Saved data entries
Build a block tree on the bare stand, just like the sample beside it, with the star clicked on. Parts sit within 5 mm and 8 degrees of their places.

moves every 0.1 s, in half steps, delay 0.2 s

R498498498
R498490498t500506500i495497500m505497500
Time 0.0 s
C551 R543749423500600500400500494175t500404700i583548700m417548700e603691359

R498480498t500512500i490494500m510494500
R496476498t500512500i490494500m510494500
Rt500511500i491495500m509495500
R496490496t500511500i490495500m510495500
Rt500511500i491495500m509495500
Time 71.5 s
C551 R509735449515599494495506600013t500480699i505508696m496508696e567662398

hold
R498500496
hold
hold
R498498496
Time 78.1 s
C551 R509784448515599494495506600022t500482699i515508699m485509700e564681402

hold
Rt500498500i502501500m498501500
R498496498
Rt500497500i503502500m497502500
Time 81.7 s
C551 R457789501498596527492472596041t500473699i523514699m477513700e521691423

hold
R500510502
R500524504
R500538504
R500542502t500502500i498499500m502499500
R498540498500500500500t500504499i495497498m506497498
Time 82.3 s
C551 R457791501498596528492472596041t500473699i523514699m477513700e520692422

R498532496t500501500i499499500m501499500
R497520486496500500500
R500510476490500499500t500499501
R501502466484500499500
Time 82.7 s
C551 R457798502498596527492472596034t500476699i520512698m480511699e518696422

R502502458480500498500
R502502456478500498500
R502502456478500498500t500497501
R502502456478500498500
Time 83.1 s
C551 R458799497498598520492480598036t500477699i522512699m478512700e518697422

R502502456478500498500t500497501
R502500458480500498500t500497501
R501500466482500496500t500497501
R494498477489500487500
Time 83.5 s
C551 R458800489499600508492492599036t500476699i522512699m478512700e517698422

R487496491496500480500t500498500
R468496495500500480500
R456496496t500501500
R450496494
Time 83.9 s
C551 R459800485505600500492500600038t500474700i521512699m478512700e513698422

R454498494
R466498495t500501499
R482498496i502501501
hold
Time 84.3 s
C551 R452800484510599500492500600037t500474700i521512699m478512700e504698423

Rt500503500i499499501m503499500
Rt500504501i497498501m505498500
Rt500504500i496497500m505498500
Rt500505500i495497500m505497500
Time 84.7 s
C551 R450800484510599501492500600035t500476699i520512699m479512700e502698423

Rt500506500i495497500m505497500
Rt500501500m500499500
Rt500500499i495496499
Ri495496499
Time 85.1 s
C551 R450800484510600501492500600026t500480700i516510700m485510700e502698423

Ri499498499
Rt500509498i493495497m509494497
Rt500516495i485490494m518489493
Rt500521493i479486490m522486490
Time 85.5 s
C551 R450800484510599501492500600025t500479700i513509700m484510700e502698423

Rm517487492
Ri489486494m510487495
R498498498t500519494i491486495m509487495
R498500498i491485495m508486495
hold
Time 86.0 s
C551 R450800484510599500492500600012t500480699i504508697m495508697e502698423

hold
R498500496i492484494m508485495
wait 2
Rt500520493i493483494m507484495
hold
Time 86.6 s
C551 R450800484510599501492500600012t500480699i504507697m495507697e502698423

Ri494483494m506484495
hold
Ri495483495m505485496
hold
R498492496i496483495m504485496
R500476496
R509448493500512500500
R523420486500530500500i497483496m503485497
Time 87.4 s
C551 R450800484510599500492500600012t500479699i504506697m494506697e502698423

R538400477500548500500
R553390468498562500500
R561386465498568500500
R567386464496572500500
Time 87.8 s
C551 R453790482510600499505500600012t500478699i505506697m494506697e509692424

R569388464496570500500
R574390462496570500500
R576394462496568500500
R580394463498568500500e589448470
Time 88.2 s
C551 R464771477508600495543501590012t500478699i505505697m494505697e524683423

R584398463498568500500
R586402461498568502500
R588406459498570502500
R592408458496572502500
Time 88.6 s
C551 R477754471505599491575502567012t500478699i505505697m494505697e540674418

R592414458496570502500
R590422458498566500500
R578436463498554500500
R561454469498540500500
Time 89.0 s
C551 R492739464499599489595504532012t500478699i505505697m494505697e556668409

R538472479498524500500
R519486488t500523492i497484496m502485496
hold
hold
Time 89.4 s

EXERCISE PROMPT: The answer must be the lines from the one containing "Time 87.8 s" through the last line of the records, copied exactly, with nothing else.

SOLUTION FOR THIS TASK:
Time 87.8 s
C551 R453790482510600499505500600012t500478699i505506697m494506697e509692424

R569388464496570500500
R574390462496570500500
R576394462496568500500
R580394463498568500500e589448470
Time 88.2 s
C551 R464771477508600495543501590012t500478699i505505697m494505697e524683423

R584398463498568500500
R586402461498568502500
R588406459498570502500
R592408458496572502500
Time 88.6 s
C551 R477754471505599491575502567012t500478699i505505697m494505697e540674418

R592414458496570502500
R590422458498566500500
R578436463498554500500
R561454469498540500500
Time 89.0 s
C551 R492739464499599489595504532012t500478699i505505697m494505697e556668409

R538472479498524500500
R519486488t500523492i497484496m502485496
hold
hold
Time 89.4 s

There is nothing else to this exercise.